Tout d’abord, Romuald Le Lan, David Bates, Perrine Bauer, Aude Bolleyn et Céline Clément se sont interrogés sur les conditions de travail et les relations avec le public dans les établissements de santé en 2003. Par rapport à l’ensemble de la population active, les actifs hospitaliers ont la particularité d’être particulièrement exposés au contact direct avec le public extérieur, ce qui est globalement associé à des conditions de travail plus soutenues. Ceux exerçant en service d’urgence et, davantage encore, en psychiatrie sont les plus exposés aux agressions du public. Les agressions subies s’accompagnent plus fréquemment d’un vécu au travail plus difficile. Une typologie du personnel en lien avec le public a permis de mettre en évidence deux profils qui confirment cette tendance : les « accumulateurs de charges » soumis à des charges physiques et mentales qui déclarent vivre davantage de situations pénibles avec les patients, et les « encadrés solidaires » qui confient plus s’entraider et subir moins de contraintes de rythme, tout en vivant davantage de moments positifs avec les patients.
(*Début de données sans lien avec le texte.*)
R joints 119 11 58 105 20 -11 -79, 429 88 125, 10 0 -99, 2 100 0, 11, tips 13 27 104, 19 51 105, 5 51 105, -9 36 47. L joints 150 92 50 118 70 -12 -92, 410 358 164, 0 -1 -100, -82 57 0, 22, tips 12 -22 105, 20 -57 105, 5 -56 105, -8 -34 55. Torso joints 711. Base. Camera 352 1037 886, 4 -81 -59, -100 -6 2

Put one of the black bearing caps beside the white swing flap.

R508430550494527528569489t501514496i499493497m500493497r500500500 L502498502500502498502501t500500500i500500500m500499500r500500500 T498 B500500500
Dans un second temps, Nicolas Jounin et Loup Wolff examinent les relations hiérarchiques en établissement de santé afin de dissocier différentes formes de pouvoir qui se tissent dans les établissements de santé, qu’ils soient publics ou privés. Une population de « chefs » très hétérogène a été identifiée, au sein de laquelle tous n’exercent pas des fonctions d’encadrement. Ces « chefs » ont été répartis en quatre classes : les gouvernants, notamment des médecins libéraux et des cadres de direction du privé, assument l’ensemble de ces ressources hiérarchiques ; les « surveillants », essentiellement des cadres de santé ou infirmiers, s’estiment surtout investis de responsabilités en matière d’horaires, d’organisation et d’évaluation du travail ; l’autorité des « experts », en majorité composée d’infirmières mais aussi de médecins salariés, s’appuie sur leur savoir-faire médical technique ; enfin, les « autres », pour lesquels les contours des responsabilités hiérarchiques restent flous.
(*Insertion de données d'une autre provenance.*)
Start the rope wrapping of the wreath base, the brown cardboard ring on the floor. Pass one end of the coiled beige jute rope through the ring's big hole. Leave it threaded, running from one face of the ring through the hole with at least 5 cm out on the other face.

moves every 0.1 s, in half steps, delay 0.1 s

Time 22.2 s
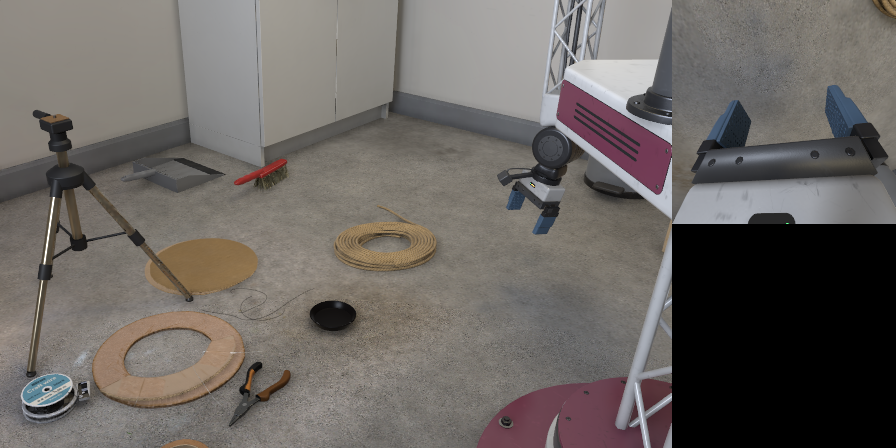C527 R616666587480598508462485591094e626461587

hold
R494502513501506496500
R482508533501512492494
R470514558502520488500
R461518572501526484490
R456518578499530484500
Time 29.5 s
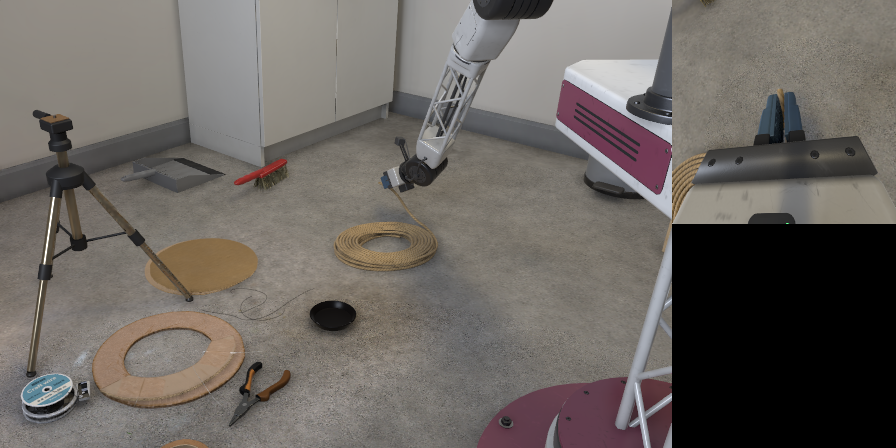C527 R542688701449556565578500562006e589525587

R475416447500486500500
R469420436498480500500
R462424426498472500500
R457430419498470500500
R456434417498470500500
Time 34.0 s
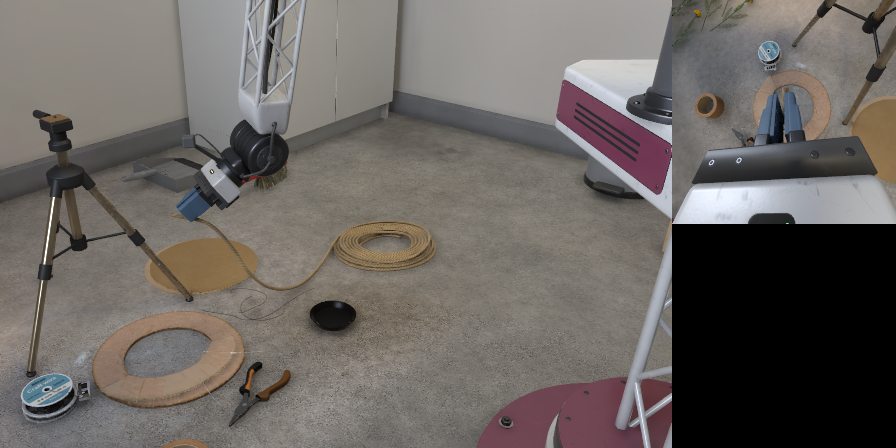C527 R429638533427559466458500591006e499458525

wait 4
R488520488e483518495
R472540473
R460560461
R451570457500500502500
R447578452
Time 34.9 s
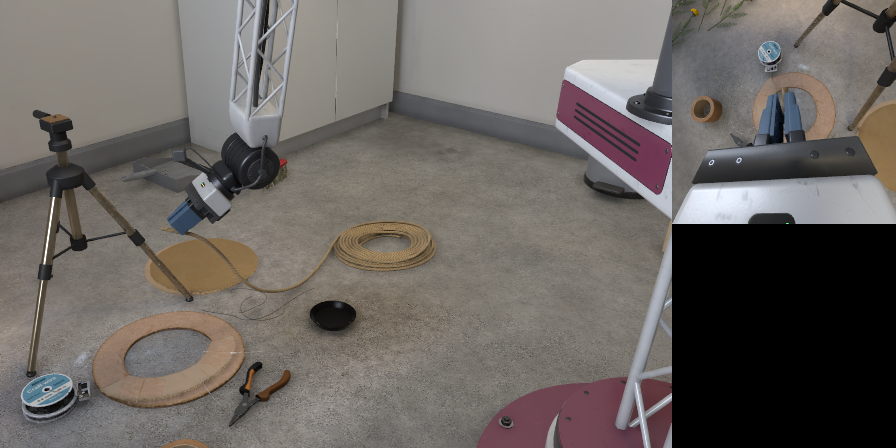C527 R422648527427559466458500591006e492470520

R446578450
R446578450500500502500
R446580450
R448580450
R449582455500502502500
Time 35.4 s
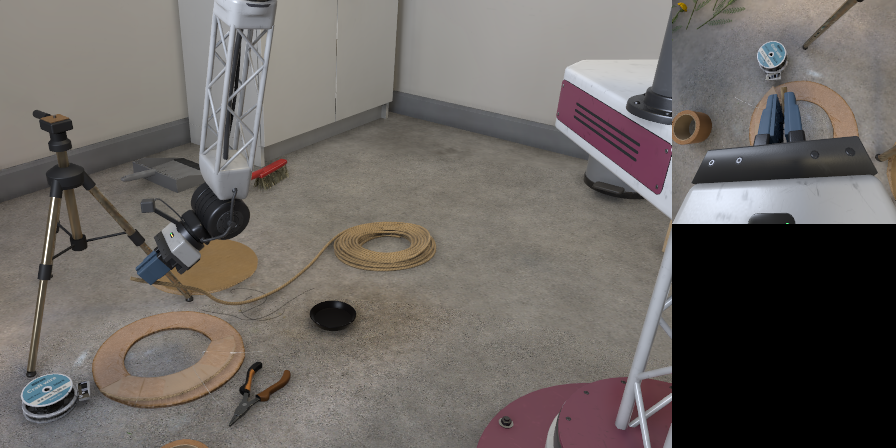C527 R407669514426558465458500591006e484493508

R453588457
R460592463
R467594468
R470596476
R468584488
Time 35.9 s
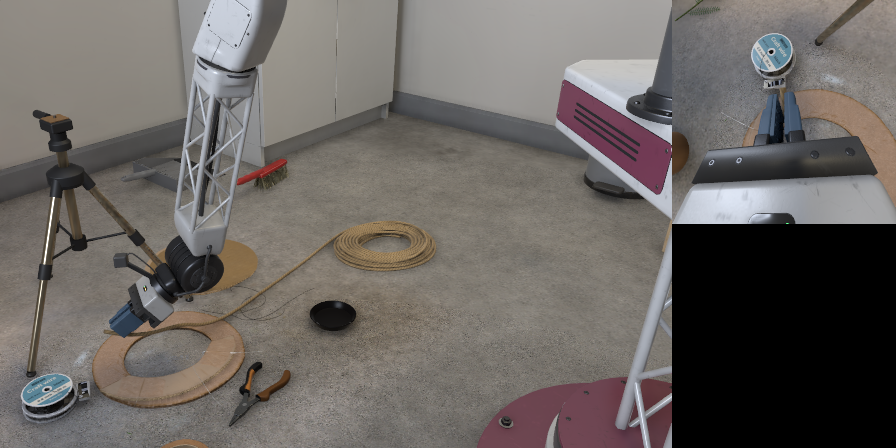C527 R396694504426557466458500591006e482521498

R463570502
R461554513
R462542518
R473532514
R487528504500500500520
Anne Vega s’attachera ensuite à décrire les perceptions du travail et le sentiment d’identité professionnelle chez les médecins salariés et libéraux. En médecine, la charge de travail varie selon les spécialisations, les types de clientèles soignées et les degrés de responsabilité engagée. À cet égard, la médecine hospitalière semble faire figure de modèle professionnel. En revanche, l’ensemble des médecins issus des spécialités les moins prestigieuses (urgentistes, gériatres hospitaliers) et les praticiens travaillant dans des régions peu médicalisées, partagent de nombreuses difficultés d’exercice avec les médecins généralistes. Cependant, tous les groupes de médecins témoignent de sentiments communs d’une perte de pouvoir, sous la double pression des pouvoirs publics et des usagers. D’où l’importance de maintenir au quotidien des réseaux d’entraide médicaux et des sous-spécialisations, qu’ils soient ou non formels.
Enfin, Alain Vilbrod et Florence Douguet examinent le cas des infirmières libérales qui entretiennent des relations régulières avec les multiples autres professionnels (libéraux ou salariés) qu’elles côtoient dans leur exercice quotidien. Avec les médecins généralistes, la communication est parfois difficile et elles sont souvent passées maître dans le fait de résister à leur domination, sans heurts et sans confrontations directes, pour parvenir à leurs fins. Leur bonne connaissance de la vie des patients et de leurs besoins représente un atout quand il y a divergence de vue. Avec les pharmaciens, on observe des jeux d’alliance et d’entente implicites assez surprenants. Avec les personnels en charge des soins et des aides à domicile, se dessinent des enjeux de défense de leur périmètre professionnel. Cela les amène tantôt à des collaborations effectives, tantôt à des relations tendues et marquées par la méfiance.